How to Stop Yourself From Crying
Photo: Vintage Images/Getty Images
By Melissa Dahl
There are times when it’s fine to cry your little heart right out – say, when you and your best cat friend are catching up on Parenthood at home on the couch. And then there are times when it’s in your best interest to hold back the tears, mostly because of the way they’ll make others perceive you. Crying angry tears during an argument could end up undermining the points you’re trying to make, to name one frustrating example.
So are there any surefire ways to keep tears from falling at inopportune moments? Everyone has their own method: Mine is to tilt my head up slightly so the tears can’t escape, a strategy that has at best a middling success rate. Another often-suggested technique is to distract yourself with pain, like by pinching the bridge of your nose or, as Joanna Goddard suggested in a post earlier this week, “Pinch[ing] the webbed piece of skin between your thumb and pointer finger. Hard. It will immediately stop you from crying every time.”
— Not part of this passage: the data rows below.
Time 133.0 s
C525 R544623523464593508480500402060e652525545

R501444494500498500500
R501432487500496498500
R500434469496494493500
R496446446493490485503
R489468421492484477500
Related: Why Do Women Cry More Than Men?
No one has specifically studied how to keep yourself from crying emotional tears, but, as author and neuroscientist Robert Provine points out, it makes sense that it’s not easy to do; it’s just as hard to start crying on cue. (Unless, speaking again of Parenthood, you happen to be Mae Whitman.) “Emotional tearing is under very weak conscious control — most people can’t do it voluntarily,” Provine said. Crying, like blushing, is an emotion-related physiological response, for which our bodies don’t really have reliable on or off switches. (“Can you imagine instantly starting or stopping salivation?” he asked.)
Still, the pinching suggestion is likely to help, said Ad Vingerhoets, a scientist at Tilburg University who studies emotional tears. The sensation of physical pain will probably be enough to distract you from your emotional pain long enough to stop you from crying, but there’s also a less painful general rule to follow here. “I can imagine that, more generally, increasing muscle tension and moving may limit your crying response, because it seems that crying is in particular a passive and helpless reaction,” he said in an email.
In an earlier conversation, Vingerhoets told me that helplessness is the “core of crying” — it’s the emotion most likely to bring on a crying binge. The opposite of feeling helpless, of course, is feeling in control, and research has suggested that one way to increase self-control is tensing up your muscles, so the advice seems like it could work.
Related: 7 Brides (and 1 Groom) on What Made Them Cry on Their Wedding Days
Incidentally, this is a question Vingerhoets seems to get somewhat often when people find out that he studies emotional tears. “Just yesterday [someone] asked me if it is possible to discontinue crying when you increase the tension of the muscles of your buttocks,” he said. (Sounds like it is, probably!)